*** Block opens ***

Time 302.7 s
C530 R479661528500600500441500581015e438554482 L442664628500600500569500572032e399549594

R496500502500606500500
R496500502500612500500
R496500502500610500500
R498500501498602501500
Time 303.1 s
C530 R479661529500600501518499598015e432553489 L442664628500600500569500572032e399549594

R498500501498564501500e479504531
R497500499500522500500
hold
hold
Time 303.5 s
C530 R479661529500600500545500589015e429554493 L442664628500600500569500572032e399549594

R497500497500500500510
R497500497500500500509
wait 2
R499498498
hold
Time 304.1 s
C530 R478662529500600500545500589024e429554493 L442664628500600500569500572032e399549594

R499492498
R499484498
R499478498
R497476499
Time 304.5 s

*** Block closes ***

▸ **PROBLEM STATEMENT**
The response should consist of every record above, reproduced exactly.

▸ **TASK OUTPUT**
Time 302.7 s
C530 R479661528500600500441500581015e438554482 L442664628500600500569500572032e399549594

R496500502500606500500
R496500502500612500500
R496500502500610500500
R498500501498602501500
Time 303.1 s
C530 R479661529500600501518499598015e432553489 L442664628500600500569500572032e399549594

R498500501498564501500e479504531
R497500499500522500500
hold
hold
Time 303.5 s
C530 R479661529500600500545500589015e429554493 L442664628500600500569500572032e399549594

R497500497500500500510
R497500497500500500509
wait 2
R499498498
hold
Time 304.1 s
C530 R478662529500600500545500589024e429554493 L442664628500600500569500572032e399549594

R499492498
R499484498
R499478498
R497476499
Time 304.5 s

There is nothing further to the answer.